Prepayment: No prepayment of Principal may be made during the first ten (10) years after the
date on which amortization of Principal begins. Thereafter, the Loan may be prepaid in full upon
payment of an initial prepayment charge in the amount of 3% of the unpaid principal balance if
such prepayment is made in the eleventh loan year after amortization begins. The said percentage
shall decline at the rate of 0.25% in each succeeding loan year until the loan reaches maturity.
Installments shall be applied first to interest at the rate specified in this Commitment Letter and
the balance in reduction of principal.
Remedies. Each party hereto shall be entitled to specific performance of the covenants,
agreements, rights, and options contained in this Agreement. It is the express intent of all parties

hereto that the remedies of Lender under the Commitment Letter and the rights of Lender to
resort to specific performance as herein provided shall be cumulative and that the remedies set
forth in the Commitment Letter, including the provision for retaining the commitment fee
which is consideration for the issuance of the Commitment Letter, shall not constitute the only
remedies available to Lender in the case of any breach of this Agreement by Lender or
Borrower. Time is of the essence in this Agreement.
Notices. All notices, demands, and requests hereunder shall be in writing and shall be deemed to
have been properly given if hand delivered or sent by U.S. Registered or Certified Mail, return
receipt requested, postage prepaid, addressed to the parties at their respective addresses.

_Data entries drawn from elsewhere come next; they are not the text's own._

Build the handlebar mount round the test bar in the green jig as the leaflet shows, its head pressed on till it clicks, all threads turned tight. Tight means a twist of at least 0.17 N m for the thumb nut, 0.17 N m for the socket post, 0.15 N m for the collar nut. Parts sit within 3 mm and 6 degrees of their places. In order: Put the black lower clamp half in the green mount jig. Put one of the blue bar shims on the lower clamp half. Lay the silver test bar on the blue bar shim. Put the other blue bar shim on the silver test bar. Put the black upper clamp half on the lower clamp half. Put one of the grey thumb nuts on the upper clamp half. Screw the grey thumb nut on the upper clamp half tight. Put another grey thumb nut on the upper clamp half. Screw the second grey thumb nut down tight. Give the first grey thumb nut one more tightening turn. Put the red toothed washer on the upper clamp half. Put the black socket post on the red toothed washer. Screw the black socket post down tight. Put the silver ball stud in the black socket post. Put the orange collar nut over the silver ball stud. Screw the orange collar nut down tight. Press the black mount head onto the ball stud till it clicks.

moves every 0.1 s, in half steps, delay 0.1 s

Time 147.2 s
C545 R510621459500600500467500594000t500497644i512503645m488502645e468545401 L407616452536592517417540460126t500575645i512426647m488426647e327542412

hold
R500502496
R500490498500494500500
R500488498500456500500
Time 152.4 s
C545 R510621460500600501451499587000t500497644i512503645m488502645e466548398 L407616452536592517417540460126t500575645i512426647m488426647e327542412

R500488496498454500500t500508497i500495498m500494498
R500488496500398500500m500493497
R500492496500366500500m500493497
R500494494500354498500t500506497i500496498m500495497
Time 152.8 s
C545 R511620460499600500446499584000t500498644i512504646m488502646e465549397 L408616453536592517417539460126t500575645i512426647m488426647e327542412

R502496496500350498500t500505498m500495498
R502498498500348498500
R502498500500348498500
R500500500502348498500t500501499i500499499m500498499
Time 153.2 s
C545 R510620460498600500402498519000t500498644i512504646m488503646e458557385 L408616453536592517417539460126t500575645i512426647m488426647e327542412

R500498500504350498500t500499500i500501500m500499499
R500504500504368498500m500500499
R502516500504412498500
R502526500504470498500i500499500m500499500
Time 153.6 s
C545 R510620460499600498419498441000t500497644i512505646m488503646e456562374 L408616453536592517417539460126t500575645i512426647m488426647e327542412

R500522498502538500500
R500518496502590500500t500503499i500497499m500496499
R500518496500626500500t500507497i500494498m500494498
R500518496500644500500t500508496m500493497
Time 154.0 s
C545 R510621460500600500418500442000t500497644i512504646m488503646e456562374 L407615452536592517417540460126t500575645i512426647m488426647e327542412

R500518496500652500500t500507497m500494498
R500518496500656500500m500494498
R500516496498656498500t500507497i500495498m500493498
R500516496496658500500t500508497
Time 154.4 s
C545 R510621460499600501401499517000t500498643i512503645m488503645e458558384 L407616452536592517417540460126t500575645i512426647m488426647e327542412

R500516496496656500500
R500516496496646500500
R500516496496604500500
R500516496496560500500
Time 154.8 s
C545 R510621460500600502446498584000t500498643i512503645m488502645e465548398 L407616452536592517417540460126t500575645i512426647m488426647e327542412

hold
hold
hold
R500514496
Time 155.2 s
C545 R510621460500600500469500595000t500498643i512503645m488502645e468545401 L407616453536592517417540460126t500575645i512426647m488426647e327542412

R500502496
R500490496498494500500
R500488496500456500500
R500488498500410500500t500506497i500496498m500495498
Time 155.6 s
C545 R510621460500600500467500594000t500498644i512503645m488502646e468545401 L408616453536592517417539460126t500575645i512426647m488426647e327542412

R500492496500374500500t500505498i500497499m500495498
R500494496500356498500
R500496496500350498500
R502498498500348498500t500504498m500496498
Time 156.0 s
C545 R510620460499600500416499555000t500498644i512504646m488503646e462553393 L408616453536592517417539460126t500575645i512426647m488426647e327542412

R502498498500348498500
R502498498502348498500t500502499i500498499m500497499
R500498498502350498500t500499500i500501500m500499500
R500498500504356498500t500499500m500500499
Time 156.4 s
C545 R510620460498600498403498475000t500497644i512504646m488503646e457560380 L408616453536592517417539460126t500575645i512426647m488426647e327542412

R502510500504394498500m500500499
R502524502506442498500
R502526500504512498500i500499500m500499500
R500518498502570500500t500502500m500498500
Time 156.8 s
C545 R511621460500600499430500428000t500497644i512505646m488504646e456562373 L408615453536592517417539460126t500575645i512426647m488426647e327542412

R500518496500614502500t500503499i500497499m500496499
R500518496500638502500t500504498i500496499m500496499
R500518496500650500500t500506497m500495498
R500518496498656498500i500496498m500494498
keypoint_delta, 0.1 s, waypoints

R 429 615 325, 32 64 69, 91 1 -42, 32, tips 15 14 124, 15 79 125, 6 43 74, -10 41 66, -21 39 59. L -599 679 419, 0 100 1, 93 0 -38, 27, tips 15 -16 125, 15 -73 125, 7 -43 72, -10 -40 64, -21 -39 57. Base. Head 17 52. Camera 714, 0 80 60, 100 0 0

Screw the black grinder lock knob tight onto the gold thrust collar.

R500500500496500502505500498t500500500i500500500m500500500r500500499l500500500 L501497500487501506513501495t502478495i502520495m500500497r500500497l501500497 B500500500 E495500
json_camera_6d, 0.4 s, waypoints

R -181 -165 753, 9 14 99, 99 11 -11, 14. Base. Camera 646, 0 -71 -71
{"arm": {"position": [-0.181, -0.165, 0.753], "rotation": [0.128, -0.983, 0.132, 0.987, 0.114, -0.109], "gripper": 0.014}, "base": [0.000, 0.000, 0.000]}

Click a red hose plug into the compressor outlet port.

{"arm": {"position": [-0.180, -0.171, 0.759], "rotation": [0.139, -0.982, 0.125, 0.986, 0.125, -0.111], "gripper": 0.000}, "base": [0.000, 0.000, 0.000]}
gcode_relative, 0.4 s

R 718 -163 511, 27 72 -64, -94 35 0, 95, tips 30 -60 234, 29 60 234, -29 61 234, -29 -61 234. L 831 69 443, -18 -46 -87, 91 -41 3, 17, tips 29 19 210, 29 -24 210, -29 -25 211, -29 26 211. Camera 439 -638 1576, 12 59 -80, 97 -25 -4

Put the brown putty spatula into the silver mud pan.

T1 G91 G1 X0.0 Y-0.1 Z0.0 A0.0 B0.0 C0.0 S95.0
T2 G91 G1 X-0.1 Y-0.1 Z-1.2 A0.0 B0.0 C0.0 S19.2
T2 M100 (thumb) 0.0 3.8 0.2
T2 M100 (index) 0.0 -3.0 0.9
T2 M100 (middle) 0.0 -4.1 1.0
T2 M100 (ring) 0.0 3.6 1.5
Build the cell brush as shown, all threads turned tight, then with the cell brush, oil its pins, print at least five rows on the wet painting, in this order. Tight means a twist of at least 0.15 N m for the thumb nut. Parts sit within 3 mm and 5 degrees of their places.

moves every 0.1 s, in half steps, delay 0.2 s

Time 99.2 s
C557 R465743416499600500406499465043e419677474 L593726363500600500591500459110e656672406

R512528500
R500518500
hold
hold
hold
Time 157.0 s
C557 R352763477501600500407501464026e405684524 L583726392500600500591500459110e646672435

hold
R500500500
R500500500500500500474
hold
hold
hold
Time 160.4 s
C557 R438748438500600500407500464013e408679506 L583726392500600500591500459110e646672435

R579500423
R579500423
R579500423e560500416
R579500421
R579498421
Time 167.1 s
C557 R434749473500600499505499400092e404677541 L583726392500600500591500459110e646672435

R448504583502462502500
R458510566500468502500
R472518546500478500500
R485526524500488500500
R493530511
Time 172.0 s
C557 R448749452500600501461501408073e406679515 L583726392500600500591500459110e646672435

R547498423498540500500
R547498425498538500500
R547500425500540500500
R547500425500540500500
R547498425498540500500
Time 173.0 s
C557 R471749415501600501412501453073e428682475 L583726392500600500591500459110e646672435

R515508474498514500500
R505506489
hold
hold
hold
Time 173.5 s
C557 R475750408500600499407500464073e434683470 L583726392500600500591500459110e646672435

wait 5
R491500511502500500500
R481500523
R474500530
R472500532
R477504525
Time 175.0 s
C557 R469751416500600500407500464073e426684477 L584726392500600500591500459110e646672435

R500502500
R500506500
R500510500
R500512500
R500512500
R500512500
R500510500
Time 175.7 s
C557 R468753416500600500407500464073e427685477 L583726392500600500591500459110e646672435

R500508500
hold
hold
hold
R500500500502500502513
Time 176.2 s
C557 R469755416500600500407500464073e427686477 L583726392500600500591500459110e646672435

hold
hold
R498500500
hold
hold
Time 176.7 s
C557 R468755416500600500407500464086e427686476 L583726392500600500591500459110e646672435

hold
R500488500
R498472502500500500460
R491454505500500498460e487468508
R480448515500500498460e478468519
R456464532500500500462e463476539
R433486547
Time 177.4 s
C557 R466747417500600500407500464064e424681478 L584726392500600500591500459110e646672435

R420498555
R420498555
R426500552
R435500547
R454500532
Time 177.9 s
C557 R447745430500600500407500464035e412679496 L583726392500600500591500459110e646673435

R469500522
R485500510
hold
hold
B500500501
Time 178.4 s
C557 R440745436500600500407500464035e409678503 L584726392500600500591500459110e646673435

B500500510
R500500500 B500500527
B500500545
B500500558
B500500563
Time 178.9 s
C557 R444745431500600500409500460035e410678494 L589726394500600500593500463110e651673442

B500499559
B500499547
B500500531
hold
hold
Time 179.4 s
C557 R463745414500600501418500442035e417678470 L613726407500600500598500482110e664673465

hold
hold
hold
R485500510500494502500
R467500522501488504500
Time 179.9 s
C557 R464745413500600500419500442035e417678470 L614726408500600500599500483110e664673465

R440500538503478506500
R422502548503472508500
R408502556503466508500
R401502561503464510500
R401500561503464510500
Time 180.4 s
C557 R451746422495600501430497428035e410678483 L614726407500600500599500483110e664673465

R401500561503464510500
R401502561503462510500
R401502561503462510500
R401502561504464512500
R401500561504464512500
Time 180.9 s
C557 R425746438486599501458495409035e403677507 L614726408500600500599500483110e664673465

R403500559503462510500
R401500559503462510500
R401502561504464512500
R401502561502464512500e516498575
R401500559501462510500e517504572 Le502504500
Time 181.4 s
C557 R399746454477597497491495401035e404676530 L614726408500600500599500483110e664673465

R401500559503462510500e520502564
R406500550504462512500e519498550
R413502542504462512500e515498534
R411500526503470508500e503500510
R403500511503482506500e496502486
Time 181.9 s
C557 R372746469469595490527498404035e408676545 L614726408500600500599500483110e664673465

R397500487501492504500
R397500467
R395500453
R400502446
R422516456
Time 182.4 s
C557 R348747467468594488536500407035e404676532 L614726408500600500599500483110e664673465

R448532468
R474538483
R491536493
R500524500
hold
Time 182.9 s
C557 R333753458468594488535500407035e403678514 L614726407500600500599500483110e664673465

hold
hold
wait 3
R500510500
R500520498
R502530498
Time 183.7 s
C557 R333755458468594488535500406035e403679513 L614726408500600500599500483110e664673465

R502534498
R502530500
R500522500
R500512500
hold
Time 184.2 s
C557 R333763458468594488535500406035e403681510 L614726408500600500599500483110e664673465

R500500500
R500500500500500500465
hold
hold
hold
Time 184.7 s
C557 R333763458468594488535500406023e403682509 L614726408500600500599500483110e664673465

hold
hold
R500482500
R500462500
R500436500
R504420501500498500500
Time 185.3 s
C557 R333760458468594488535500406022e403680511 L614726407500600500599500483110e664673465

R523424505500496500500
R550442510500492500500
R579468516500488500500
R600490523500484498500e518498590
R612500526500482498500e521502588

Termination. This Agreement will terminate upon:
a. Full payment of the loan and its interest by the Borrower.
b. The mutual agreement of Borrower and Lender expressed in writing.
Modification. This Agreement may not be changed or modified in any manner other than by an
agreement in writing signed by all of the parties hereto.
Consents Not to Be Unreasonably Delayed. Whenever any party's consent or approval is
required, such consent or approval shall not be unreasonably delayed.
Governing Law. All disputes as to legality, interpretation, application or performance of this
Agreement or any of its terms shall be governed by the laws of the State of Gotham.
No Waiver. No waiver of any of the terms or conditions of this Agreement shall constitute a
waiver of any other term or condition of this Agreement.
Binding Agreement. This Agreement shall be binding upon and inure to the benefit of the
parties hereto and their respective heirs, personal representatives, successors and assigns subject,
however, to any restrictions on assignment contained in the Commitment Letter, the
Construction Loan Agreement and the Loan Papers.
Commitment fee. This commitment will be void unless it is funded in accordance with its terms
on or before the expiration of two years from its date. This commitment is good for a period of
fifteen (15) days. To accept, Lender must sign and return an executed copy of it. Borrower
agrees to a non-refundable commitment fee of $100,000 except where Borrower is entitled to a
credit of up to Seventy-Five Thousand Dollars ($75,000) on closing costs in the event the loan is
consumated. The fee shall be delivered to the Lender upon receipt of the executed copy of this
commitment letter and shall be deemed fully earned by the Lender at that time.